We should also note here that our training site database needs further improvement, including the addition of training sites in small classes. For example, the database includes only 15 training sites and 261 pixels for deciduous needleleaf forest. While this type is rather rare, as most of the Siberian larch forest is actually woody savanna by the IGBP definition, clearly more training sites are needed before we can have any faith in the estimated accuracies of this class. This is also the case with permanent wetlands, for which the database includes 13 sites and 289 pixels. In fact, the wide variance in training sites and pixels across classes precludes a formal analysis of individual errors, such as the probability that a pixel is actually grassland when it has been classified as cropland, or the probability that a pixel is actually evergreen needleleaf forest when it is actually mixed forest.

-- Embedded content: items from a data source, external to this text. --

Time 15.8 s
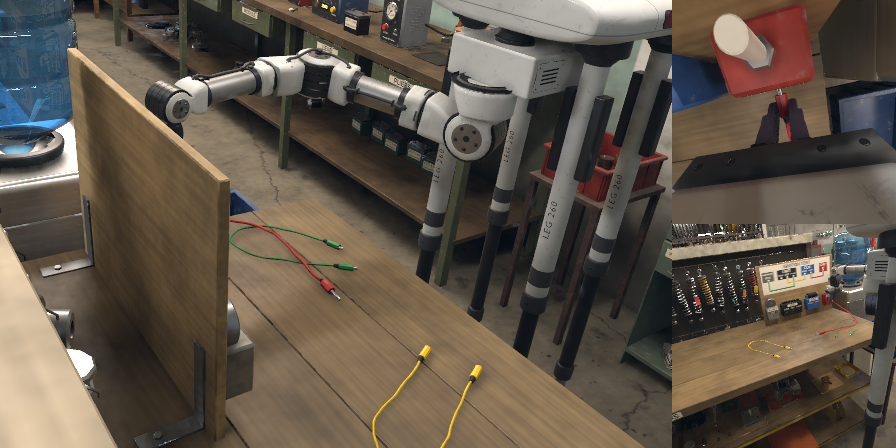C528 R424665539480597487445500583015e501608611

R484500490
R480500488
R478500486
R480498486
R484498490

Given the inadequacies of the training site data, both from the viewpoint of its departure from a random sample and the fact that it significantly undersamples some classes, we think that the per-class confidence values, shown in Table 6, are likely to better represent the range of producer's and user's accuracies that are truly characteristic of our consistent-year land cover product. These vary from 60 percent for closed shrubland to 90 percent for barren/sparse, and conform well with our opinion of the classifier's ability and our map's accuracy. This is also about the range in accuracies observed for the IGBP DISCover dataset (Scepan, 1999).
Card, D. H, 1982, Using known map category marginal frequencies to improve estimates of thematic map accuracy, Photogramm. Engr. Remote Sens., vol. 48, pp. 431-439.
Friedl, M. A., McIver, D. K., Hodges, J. C. F., Zhang, X., Muchoney, D., Strahler, A. H., Woodcock, C. E., Gopal, S., Schnieder, A., Cooper, A., Baccini, A., Gao, F., and Schaaf, C., 2002, Global land cover from MODIS: Algorithms and early results, Remote Sens. Environ., vol. 83, pp. 135-148.
McIver, D. K., and M. A. Friedl, 2002, Using prior probabilities in decision-tree classification of remotely sensed data, Remote Sens. Environ., vol. 81, pp. 253-261.
Scepan, J., 1999, Thematic validation of high-resolution global land-cover data sets, Photogramm. Engr. Remote Sens., vol. 65, pp. 1051-1060.